Between Time and Eternity

Tom O. asks,

How does one reconcile the temporal with the eternal, in a personal/spiritual or experiential manner? The political situation of our time strikes me as dire and incredibly important. Yet such things are transitory and will, ultimately, pass away, and so in another sense are not so important. I am torn between these two extremes on a daily basis. The latter is a source of hope and peace, the former a source of anxiety and unrest. Focusing more on one at the expense of the other seems to only intensify the problem, since doing that seems to downplay the importance of one of the extremes, when what I am after is a reconciliation of the two that does not dismiss or downplay either. But perhaps that goal itself is unattainable.

We are made for eternity, but we find ourselves in time. Both spheres are real and neither can be dismissed or pronounced unreal.  You and I agree on that.  You want a reconciliation of the two "that does not dismiss or downplay either" while suspecting that such a reconciliation is "unattainable."

Here I think lies the germ of an answer. One of the spheres needs to be "downplayed." For if there are these two spheres, they cannot be equally important. 

Why can't they be equally important?

Within time, we rightly value the relatively permanent over the relatively impermanent. We reckon him a fool who sacrifices a lifetime of satisfactions for a moment's pleasure.  John Belushi, for example, threw away his life and career for a ride on the 'Speedball Express.' Elliot Spitzer trashed his career and marriage to a beautiful  woman because he could not resist the siren songs of the high-class hookers. And then there is David Carradine who died of auto-erotic asphyxiation in Bangkok. Examples are easily multiplied beyond necessity. 

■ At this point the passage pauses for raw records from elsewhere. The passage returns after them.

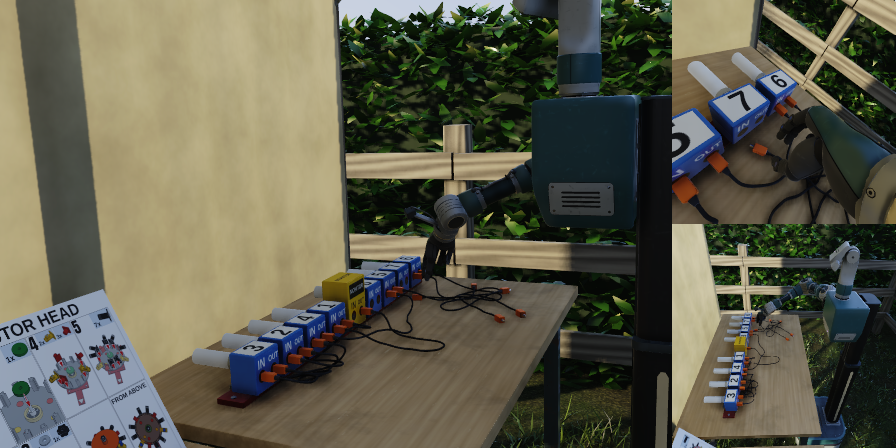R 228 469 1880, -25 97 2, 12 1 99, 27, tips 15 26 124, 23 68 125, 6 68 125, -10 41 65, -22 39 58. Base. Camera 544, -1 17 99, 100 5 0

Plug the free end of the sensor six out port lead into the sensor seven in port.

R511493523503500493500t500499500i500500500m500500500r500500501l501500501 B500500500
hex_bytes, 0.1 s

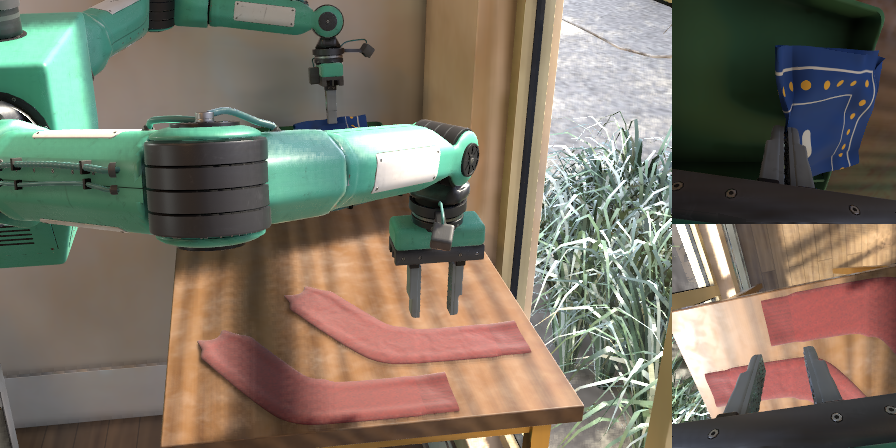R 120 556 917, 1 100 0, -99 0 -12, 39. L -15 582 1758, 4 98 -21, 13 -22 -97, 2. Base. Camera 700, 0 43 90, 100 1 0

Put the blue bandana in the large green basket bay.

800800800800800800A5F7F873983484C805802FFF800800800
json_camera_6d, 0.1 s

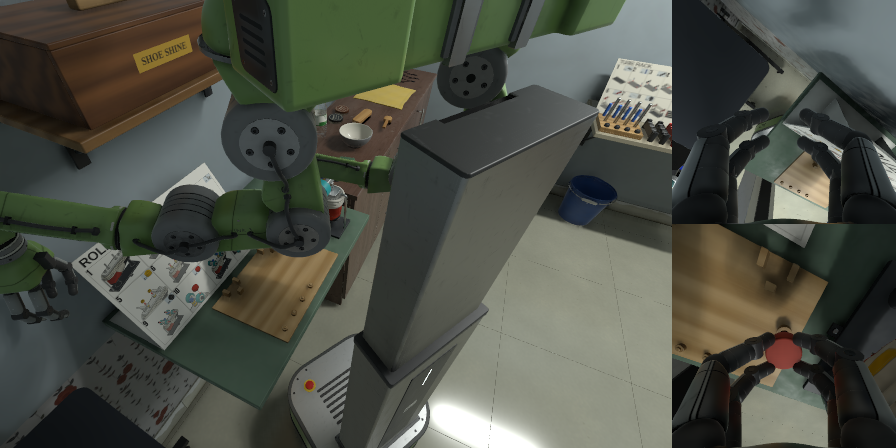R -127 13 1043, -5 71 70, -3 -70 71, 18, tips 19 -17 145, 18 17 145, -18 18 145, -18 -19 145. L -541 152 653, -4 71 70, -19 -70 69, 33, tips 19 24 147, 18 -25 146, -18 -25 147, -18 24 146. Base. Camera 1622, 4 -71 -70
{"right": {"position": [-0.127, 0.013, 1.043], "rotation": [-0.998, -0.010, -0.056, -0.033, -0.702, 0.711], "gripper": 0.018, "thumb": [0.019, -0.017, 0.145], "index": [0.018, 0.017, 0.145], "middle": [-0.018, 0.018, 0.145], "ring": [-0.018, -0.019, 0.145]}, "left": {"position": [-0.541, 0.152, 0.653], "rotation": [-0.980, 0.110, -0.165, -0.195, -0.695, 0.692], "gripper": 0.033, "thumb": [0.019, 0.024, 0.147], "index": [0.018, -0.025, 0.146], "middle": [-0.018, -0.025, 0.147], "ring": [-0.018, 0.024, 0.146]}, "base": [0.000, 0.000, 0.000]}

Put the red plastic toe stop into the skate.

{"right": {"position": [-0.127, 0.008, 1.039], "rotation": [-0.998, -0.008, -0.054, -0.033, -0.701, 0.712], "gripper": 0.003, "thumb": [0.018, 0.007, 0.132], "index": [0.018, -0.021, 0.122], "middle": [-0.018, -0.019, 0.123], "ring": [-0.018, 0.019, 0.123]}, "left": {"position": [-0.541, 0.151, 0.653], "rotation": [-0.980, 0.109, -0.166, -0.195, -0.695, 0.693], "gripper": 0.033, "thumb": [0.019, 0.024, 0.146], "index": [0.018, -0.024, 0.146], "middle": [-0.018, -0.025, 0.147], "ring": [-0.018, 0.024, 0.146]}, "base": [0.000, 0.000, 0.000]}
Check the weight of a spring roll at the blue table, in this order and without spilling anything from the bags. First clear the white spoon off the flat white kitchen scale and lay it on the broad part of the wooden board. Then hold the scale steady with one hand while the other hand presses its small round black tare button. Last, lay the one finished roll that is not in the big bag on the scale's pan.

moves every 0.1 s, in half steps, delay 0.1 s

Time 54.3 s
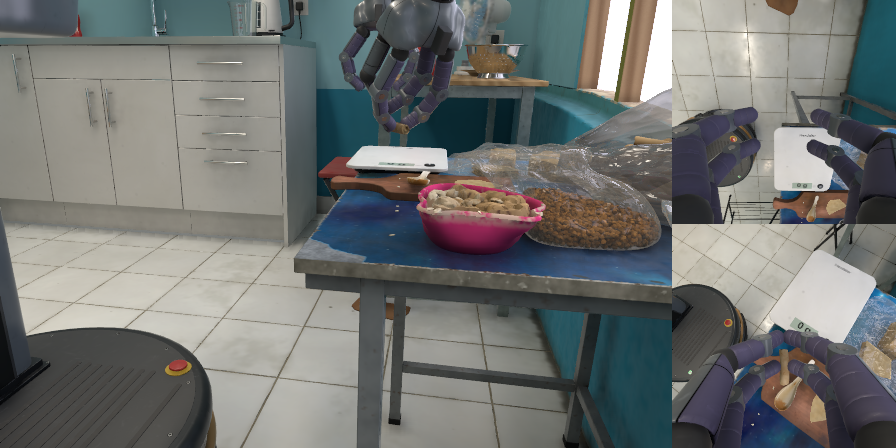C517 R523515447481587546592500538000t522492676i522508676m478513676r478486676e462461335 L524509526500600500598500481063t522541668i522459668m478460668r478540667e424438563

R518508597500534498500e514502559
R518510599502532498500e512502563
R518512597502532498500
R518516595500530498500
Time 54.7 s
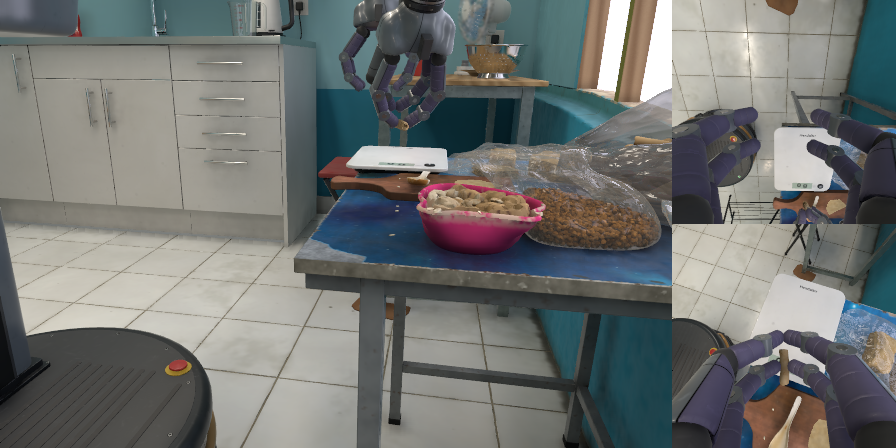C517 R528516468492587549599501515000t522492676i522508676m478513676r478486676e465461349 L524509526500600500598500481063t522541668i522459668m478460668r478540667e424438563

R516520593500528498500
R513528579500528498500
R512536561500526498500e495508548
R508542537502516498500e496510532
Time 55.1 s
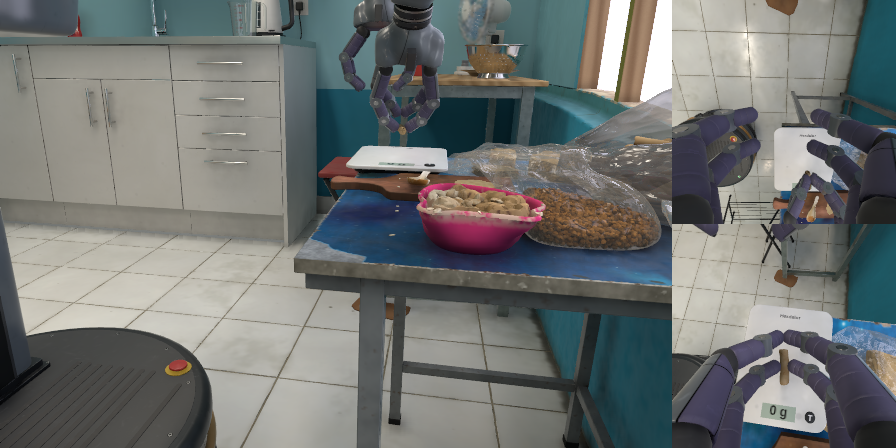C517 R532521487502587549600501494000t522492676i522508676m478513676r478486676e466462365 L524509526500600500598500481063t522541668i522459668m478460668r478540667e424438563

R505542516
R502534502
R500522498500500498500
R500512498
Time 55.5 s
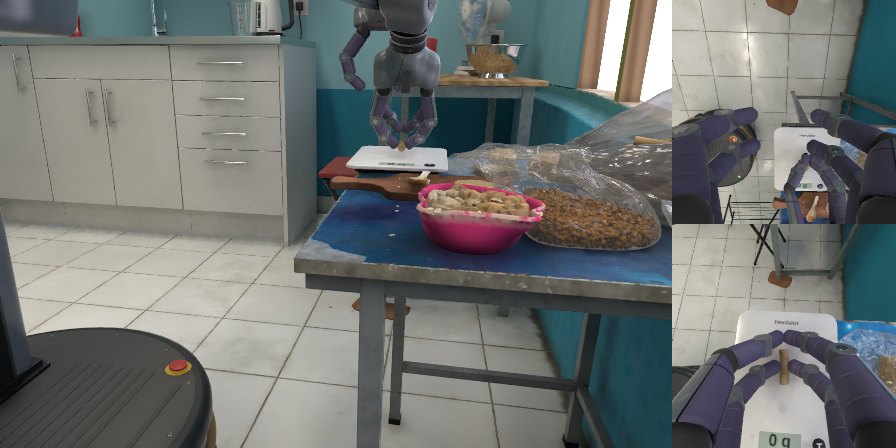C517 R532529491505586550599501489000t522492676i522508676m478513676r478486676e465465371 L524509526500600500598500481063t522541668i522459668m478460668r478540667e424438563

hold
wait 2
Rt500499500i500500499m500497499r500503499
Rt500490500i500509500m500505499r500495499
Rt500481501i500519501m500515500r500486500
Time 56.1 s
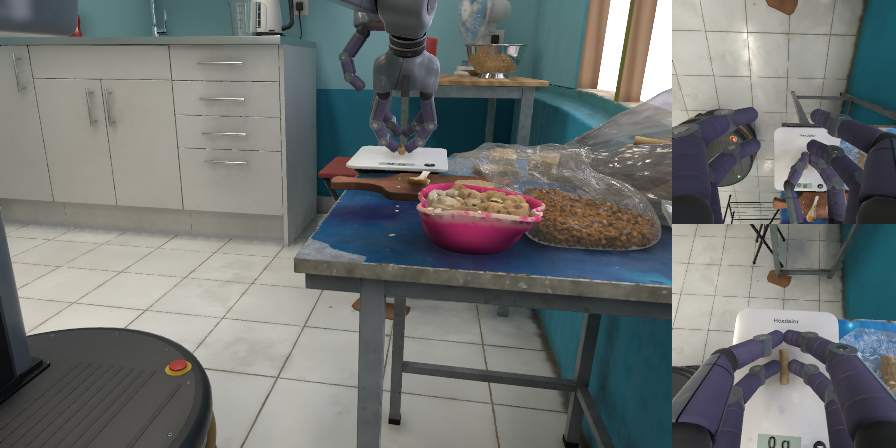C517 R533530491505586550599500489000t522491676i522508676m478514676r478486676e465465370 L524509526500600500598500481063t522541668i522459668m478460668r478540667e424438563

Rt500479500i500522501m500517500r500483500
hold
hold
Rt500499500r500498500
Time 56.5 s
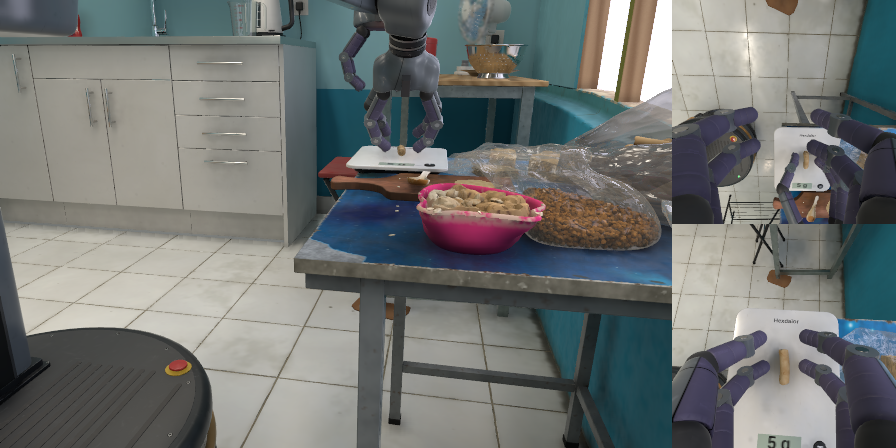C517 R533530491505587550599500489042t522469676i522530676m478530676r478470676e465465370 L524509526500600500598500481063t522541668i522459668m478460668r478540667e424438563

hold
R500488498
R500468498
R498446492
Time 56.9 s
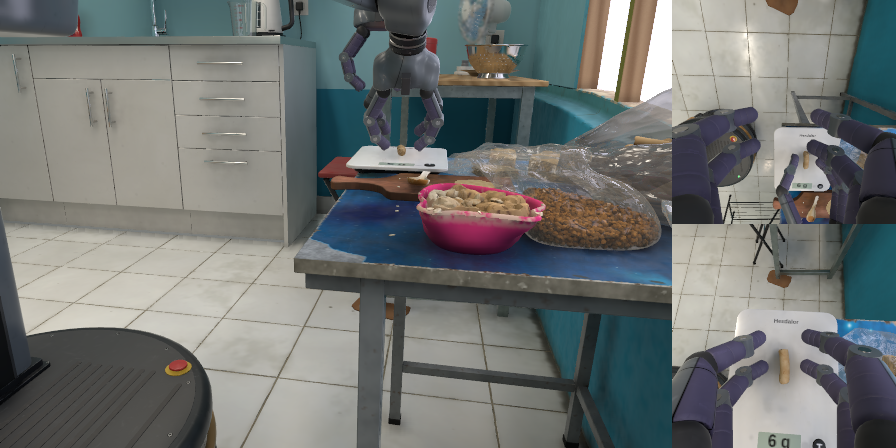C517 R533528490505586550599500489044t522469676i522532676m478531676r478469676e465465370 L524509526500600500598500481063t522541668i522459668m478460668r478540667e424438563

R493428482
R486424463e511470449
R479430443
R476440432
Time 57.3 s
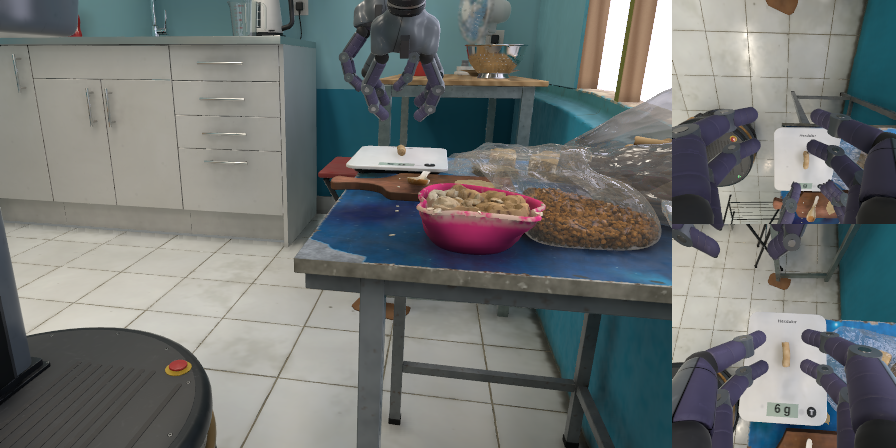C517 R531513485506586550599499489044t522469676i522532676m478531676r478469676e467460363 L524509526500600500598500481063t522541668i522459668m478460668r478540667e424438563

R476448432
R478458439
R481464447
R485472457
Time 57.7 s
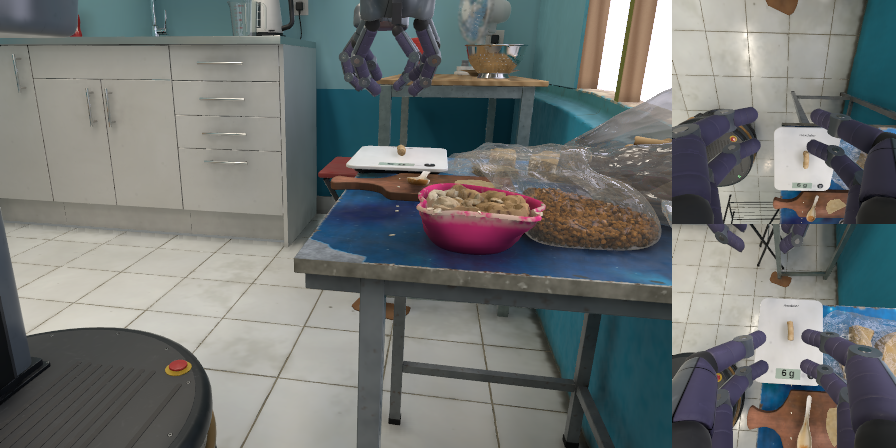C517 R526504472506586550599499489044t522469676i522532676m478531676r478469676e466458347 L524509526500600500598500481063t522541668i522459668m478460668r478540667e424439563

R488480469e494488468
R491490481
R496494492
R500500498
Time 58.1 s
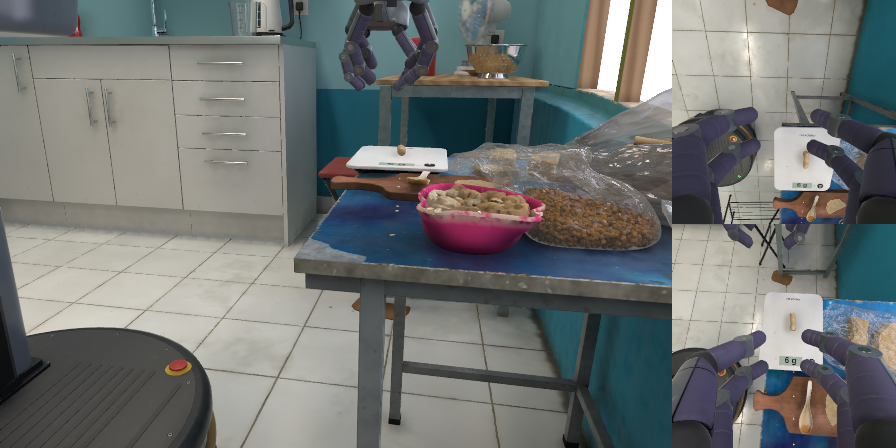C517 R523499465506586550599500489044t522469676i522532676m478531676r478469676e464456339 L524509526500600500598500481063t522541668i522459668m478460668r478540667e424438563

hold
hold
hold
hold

Infinitely more foolish is one who sacrifices an eternity of bliss for a lifetime of legitimate mundane satisfactions.  One who believes that both spheres are real, and thinks the matter through, ought to understand that the temporal is inferior to the eternal in point of importance.  That there are these two spheres is a matter of reasoned faith, not of knowledge.  (It is 'metaphysical bluster' to claim to have certain knowledge in this area. One cannot prove God, the soul, or man's eternal destiny. Or so say I; plenty of dogmatists will disagree.)

I therefore make the following suggestion in alleviation of my reader's existential problem. Devote the majority of your time and energy to the quest for the Absolute, but without ignoring the temporal. The quietist must needs be a bit of an activist in a world in which his spiritual life and quest is endangered by the evildoers in the realm of time and change.  

MonkFor spiritual health a daily partial withdrawal from society is advisable.  It needn't be physical: one can be in the world but not of it. 

A partial withdrawal can take the form of a holding free of the early morning hours from any contamination by media dreck.  Thus no reading of newspapers, no checking of e-mail, no electronics of any sort.  Electricity is fine: you don't have to sit in the dark or burn candles.  No talking or other socializing. Instead: prayer, meditation, spiritual and philosophical reading and writing, in silence, and alone.

So for a few pre-dawn hours each day you are a part-time monk.

Two Types of Contemplative

Those of the first type try to see into eternity by piercing the veil of space and time. They attempt to look beyond this world. The mystics and religious contemplatives are of this type. A second type is content to view the world of space, time, and matter under the aspect of eternity. Not a look beyond the world into eternity, but at it from an eternal point of view. Some philosophers are of this type. One thinks of Spinoza.  His amor dei intellectualis is an  intellectual love of God or nature, deus sive natura.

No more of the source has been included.